History

Nazi Germany
- Name: U-827
- Ordered: 8 June 1942
- Builder: Schichau-Werke, Danzig
- Yard number: 1590
- Laid down: 7 August 1943
- Launched: 9 March 1944
- Commissioned: 25 May 1944
- Fate: Scuttled on 5 May 1945 in Flensburg Fjord; Wreck broken up in 1948;

General characteristics
- Class & type: Type VIIC/41 submarine
- Displacement: 759 tonnes (747 long tons) surfaced; 860 t (846 long tons) submerged;
- Length: 67.10 m (220 ft 2 in) o/a; 50.50 m (165 ft 8 in) pressure hull;
- Beam: 6.20 m (20 ft 4 in) o/a; 4.70 m (15 ft 5 in) pressure hull;
- Height: 9.60 m (31 ft 6 in)
- Draught: 4.74 m (15 ft 7 in)
- Installed power: 2,800–3,200 PS (2,100–2,400 kW; 2,800–3,200 bhp) (diesels); 750 PS (550 kW; 740 shp) (electric);
- Propulsion: 2 shafts; 2 × diesel engines; 2 × electric motors;
- Speed: 17.7 knots (32.8 km/h; 20.4 mph) surfaced; 7.6 knots (14.1 km/h; 8.7 mph) submerged;
- Range: 8,500 nmi (15,700 km; 9,800 mi) at 10 knots (19 km/h; 12 mph) surfaced; 80 nmi (150 km; 92 mi) at 4 knots (7.4 km/h; 4.6 mph) submerged;
- Test depth: 250 m (820 ft); Crush depth: 275–325 m (902–1,066 ft);
- Complement: 4 officers, 40–56 enlisted
- Armament: 5 × 53.3 cm (21 in) torpedo tubes (four bow, one stern); 14 × torpedoes ; 1 × 8.8 cm (3.46 in) deck gun (220 rounds); 1 × 3.7 cm (1.5 in) Flak M42 AA gun; 2 × 2 cm (0.79 in) C/30 AA guns;

Service record
- Part of: 8th U-boat Flotilla; 25 May 1944 – 28 February 1945; 11th U-boat Flotilla; 1 March – 5 May 1945;
- Identification codes: M 36 350
- Commanders: Kptlt. Wilhelm Hunck; 25 May 1944 – March 1945; Kptlt. Kurt Baberg; 26 April – 5 May 1945;
- Operations: None
- Victories: None

= German submarine U-827 =

German World War II submarine

German submarine U-827 was a Type VIIC/41 U-boat of Nazi Germany's Kriegsmarine during the Second World War. She was ordered on 8 June 1942, laid down on 7 August 1943 at Schichau-Werke, Danzig, West Prussia.

She had two commanders, from 25 May 1944 until March 1945 it was Kapitänleutnant Wilhelm Hunck and then, from 26 April 1945 until 5 May 1945, she had Kapitänleutnant Kurt Baberg.

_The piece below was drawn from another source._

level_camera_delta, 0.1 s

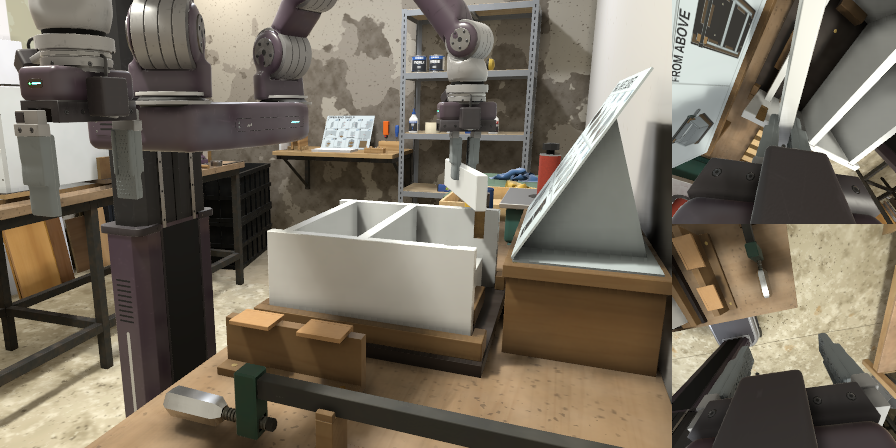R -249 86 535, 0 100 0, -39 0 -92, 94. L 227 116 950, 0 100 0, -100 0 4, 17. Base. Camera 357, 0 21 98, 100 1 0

The U-boat saw no action and was scuttled on 5 May 1945 in Flensburg Fjord. The wreck was broken up in 1948.

==Design==
Like all Type VIIC/41 U-boats, U-827 had a displacement of 759 t when at the surface and 860 t while submerged. She had a total length of 67.10 m, a pressure hull length of 50.50 m, a beam of 6.20 m, and a draught of 4.74 m. The submarine was powered by two Germaniawerft F46 supercharged six-cylinder four-stroke diesel engines producing a total of 2800 to 3200 PS and two BBC GG UB 720/8 double-acting electric motors producing a total of 750 PS for use while submerged. The boat was capable of operating at a depth of 250 m.

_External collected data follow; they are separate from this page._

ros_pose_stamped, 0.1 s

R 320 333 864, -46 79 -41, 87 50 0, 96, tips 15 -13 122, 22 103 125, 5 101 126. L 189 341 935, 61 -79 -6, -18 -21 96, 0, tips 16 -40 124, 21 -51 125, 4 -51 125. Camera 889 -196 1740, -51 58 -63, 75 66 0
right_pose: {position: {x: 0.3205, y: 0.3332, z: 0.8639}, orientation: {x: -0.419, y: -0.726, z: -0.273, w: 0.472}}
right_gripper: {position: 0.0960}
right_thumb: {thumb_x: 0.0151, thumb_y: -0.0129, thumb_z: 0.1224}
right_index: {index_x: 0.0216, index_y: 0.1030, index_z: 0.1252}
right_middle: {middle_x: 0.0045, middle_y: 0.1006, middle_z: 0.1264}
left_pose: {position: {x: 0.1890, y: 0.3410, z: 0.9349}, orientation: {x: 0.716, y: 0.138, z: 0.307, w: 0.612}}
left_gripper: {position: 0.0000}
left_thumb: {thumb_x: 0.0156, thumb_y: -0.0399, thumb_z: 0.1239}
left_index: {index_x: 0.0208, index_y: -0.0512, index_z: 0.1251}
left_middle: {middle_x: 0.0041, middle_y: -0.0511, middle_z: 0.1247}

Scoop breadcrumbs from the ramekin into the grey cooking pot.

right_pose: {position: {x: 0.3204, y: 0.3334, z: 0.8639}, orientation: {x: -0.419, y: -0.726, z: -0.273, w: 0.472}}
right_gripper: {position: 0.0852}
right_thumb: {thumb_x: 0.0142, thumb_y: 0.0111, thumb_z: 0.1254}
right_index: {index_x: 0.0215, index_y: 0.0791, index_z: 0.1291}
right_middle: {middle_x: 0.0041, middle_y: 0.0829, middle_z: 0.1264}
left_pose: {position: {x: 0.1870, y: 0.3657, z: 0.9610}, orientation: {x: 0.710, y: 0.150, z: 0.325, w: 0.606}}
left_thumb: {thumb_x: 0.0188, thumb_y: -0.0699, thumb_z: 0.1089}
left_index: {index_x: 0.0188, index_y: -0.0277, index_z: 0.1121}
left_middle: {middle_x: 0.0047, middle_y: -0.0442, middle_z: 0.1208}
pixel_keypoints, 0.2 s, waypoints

The submarine had a maximum surface speed of 17.7 kn and a submerged speed of 7.6 kn. When submerged, the boat could operate for 80 nmi at 4 kn; when surfaced, she could travel 8500 nmi at 10 kn. U-827 was fitted with five 53.3 cm torpedo tubes (four fitted at the bow and one at the stern), fourteen torpedoes, one 8.8 cm SK C/35 naval gun, (220 rounds), one 3.7 cm Flak M42 and two 2 cm C/30 anti-aircraft guns. Its complement was between forty-four and sixty.